Fix: SQLite Database Is Locked Error
Part of: Database Errors
Quick Answer
How to fix the SQLite 'database is locked' error caused by concurrent writes, long-running transactions, missing WAL mode, busy timeout, and unclosed connections.
The Lock That Will Not Release
The first time I shipped a system on SQLite at meaningful concurrency, I learned about this error at 4am the day after launch. Two background workers, both writing to the same file, both blocking, and a queue of stalled requests behind them. The fix took two lines (WAL mode, busy timeout), but I have respected the SQLite locking model ever since. You run a query against your SQLite database, and you get:
sqlite3.OperationalError: database is lockedIn Node.js, it looks like:
Error: SQLITE_BUSY: database is lockedIn Go:
database/sql: database is locked (5)Or from the SQLite CLI:
Error: database is lockedThe operation hangs for a while, then fails. Sometimes it works when you retry, sometimes it doesn’t. The error appears random, but it has a clear cause.
How SQLite Locking Actually Works
SQLite uses file-level locking. Unlike PostgreSQL or MySQL, there is no server process managing concurrent access. The database is a single file on disk, and SQLite uses OS-level file locks to coordinate reads and writes.
Here is what triggers the lock:
Concurrent writes: SQLite allows multiple simultaneous readers, but only one writer at a time. When a second connection tries to write while the first is still writing, it gets locked out.
Long-running transactions: A transaction that stays open for too long holds a lock the entire time. Every other write operation waits — and eventually times out.
Unclosed connections: A connection that was never properly closed can hold a lock indefinitely. This is common in scripts that crash mid-execution or in web frameworks with poor connection lifecycle management.
Default journal mode (DELETE): The default journal mode forces readers to wait for writers and vice versa. This creates unnecessary contention.
No busy timeout: By default, SQLite returns
SQLITE_BUSYimmediately when it encounters a lock. It doesn’t wait at all. A zero-second timeout means even brief lock overlaps cause failures.NFS or network filesystems: SQLite’s file locking doesn’t work reliably on network-mounted drives. If your database file sits on NFS, SMB, or a Docker volume backed by a network share, locking breaks silently.
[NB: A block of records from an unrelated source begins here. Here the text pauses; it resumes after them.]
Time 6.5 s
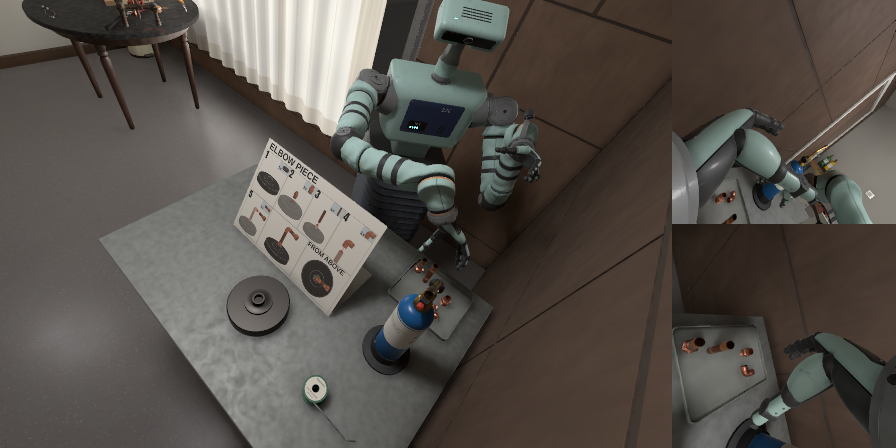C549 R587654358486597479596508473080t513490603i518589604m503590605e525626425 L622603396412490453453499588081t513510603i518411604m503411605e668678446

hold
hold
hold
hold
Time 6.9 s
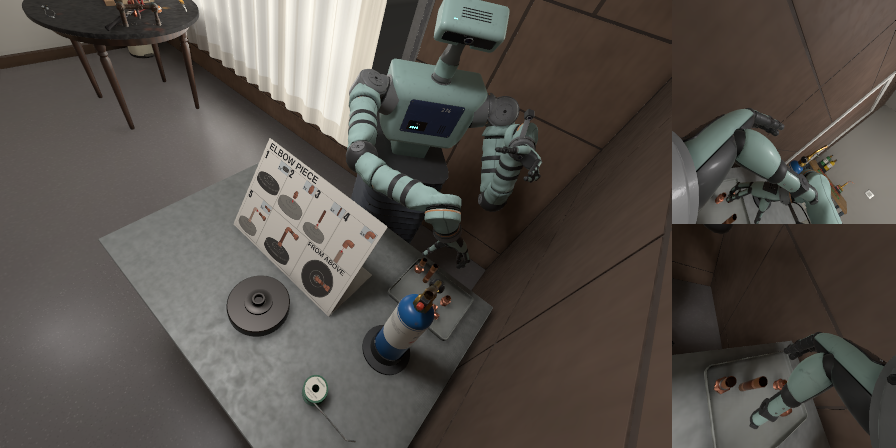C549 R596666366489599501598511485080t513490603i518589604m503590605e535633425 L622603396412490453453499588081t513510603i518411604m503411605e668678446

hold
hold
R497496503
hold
Understanding these causes points directly to the fixes below.
Diagnostic Timeline
database is locked is the SQLite error that wastes the most engineer-hours, because the obvious fix — bumping busy_timeout — almost never solves the real problem. Here is how to triage it efficiently.
Minute 0 — The reflex you should resist. Your first instinct is to set PRAGMA busy_timeout = 30000 and hope the lock clears. It usually does not, because the lock is held by a long-running transaction or a stuck WAL checkpoint, not by raw lock contention. A 30-second timeout just delays the failure by 30 seconds.
Minute 1 — Confirm WAL is actually on. Run PRAGMA journal_mode; from the same connection that is failing. If it returns delete, every write blocks every read and vice versa. That is your problem 80% of the time. Switch to WAL first, then re-test before tuning anything else. WAL mode is the single biggest improvement you can make to a SQLite concurrency story.
Minute 3 — Look at the filesystem, not the database. ls -la mydb.sqlite3* tells you more than any pragma. The presence of a -journal file when WAL is enabled means a write transaction was abandoned mid-flight and SQLite is mid-recovery. A -wal file larger than 4 MB means the WAL has not been checkpointed recently — usually because a long-running read transaction is preventing it. A -shm file owned by a different user than your application is a classic “two processes fighting over the same database” symptom.
Minute 5 — Classify the concurrency pattern. There are only three patterns that produce this error in normal operation:
- Many readers, one writer — WAL mode handles this perfectly. If you are still locked, you are not actually in WAL mode (see Minute 1).
- Single connection shared across threads — Python’s
sqlite3module setscheck_same_thread=Trueby default. Crossing the connection between threads either crashes or holds a lock the rest of the application cannot acquire. Use one connection per thread, or a single writer connection serialized by a Python lock. - Process killed mid-transaction — leaves a stale
-journalor-walfile. SQLite recovers on the next open, but only if no other process has the database open at that moment. If you see persistent lock errors after a crash, no application is reaching the recovery branch.
Minute 7 — The wrong path: deleting the WAL file. Search results often suggest rm mydb.sqlite3-wal mydb.sqlite3-shm to “reset the lock.” This corrupts the database if any committed-but-not-yet-checkpointed transactions live in the WAL. Never delete those files while any process has the database open. The correct recovery is to open the database in a fresh process and let SQLite checkpoint it: sqlite3 mydb.sqlite3 "PRAGMA wal_checkpoint(TRUNCATE);".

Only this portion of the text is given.